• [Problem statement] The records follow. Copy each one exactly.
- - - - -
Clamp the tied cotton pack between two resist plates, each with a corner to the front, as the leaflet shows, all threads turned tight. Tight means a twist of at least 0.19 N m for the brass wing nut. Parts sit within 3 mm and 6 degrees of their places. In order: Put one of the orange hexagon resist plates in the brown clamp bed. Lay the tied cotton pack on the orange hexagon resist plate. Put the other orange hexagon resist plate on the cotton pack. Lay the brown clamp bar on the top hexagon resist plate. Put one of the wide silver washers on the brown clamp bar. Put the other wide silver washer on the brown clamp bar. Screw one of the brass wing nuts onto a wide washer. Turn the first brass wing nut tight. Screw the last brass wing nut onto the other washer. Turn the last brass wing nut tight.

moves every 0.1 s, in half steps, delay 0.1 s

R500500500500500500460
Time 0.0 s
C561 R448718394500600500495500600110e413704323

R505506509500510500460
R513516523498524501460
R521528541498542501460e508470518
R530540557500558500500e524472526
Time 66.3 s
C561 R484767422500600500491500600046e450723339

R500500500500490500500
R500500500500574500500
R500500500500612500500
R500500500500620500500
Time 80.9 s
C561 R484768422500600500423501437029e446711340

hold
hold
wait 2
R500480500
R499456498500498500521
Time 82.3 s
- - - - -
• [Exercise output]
Clamp the tied cotton pack between two resist plates, each with a corner to the front, as the leaflet shows, all threads turned tight. Tight means a twist of at least 0.19 N m for the brass wing nut. Parts sit within 3 mm and 6 degrees of their places. In order: Put one of the orange hexagon resist plates in the brown clamp bed. Lay the tied cotton pack on the orange hexagon resist plate. Put the other orange hexagon resist plate on the cotton pack. Lay the brown clamp bar on the top hexagon resist plate. Put one of the wide silver washers on the brown clamp bar. Put the other wide silver washer on the brown clamp bar. Screw one of the brass wing nuts onto a wide washer. Turn the first brass wing nut tight. Screw the last brass wing nut onto the other washer. Turn the last brass wing nut tight.

moves every 0.1 s, in half steps, delay 0.1 s

R500500500500500500460
Time 0.0 s
C561 R448718394500600500495500600110e413704323

R505506509500510500460
R513516523498524501460
R521528541498542501460e508470518
R530540557500558500500e524472526
Time 66.3 s
C561 R484767422500600500491500600046e450723339

R500500500500490500500
R500500500500574500500
R500500500500612500500
R500500500500620500500
Time 80.9 s
C561 R484768422500600500423501437029e446711340

hold
hold
wait 2
R500480500
R499456498500498500521
Time 82.3 s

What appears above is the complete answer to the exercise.